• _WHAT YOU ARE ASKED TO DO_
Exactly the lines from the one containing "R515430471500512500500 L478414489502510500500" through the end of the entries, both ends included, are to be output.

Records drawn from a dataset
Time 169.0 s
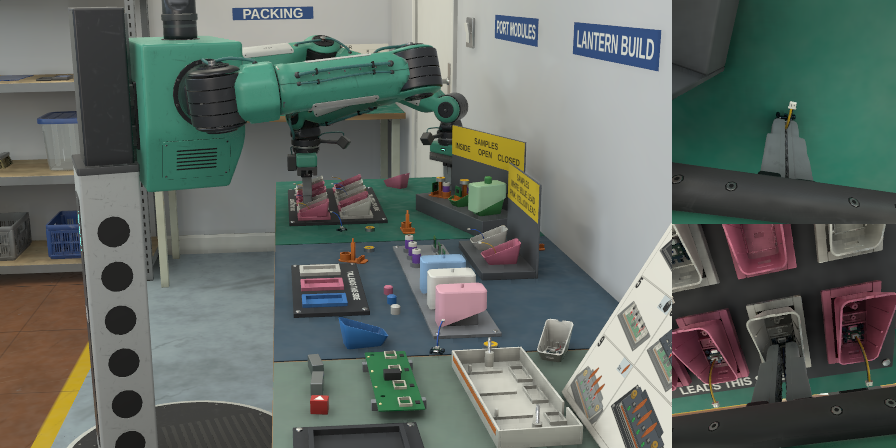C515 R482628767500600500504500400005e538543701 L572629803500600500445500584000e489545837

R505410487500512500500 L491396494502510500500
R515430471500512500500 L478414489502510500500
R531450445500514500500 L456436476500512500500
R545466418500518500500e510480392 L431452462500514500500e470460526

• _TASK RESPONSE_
R515430471500512500500 L478414489502510500500
R531450445500514500500 L456436476500512500500
R545466418500518500500e510480392 L431452462500514500500e470460526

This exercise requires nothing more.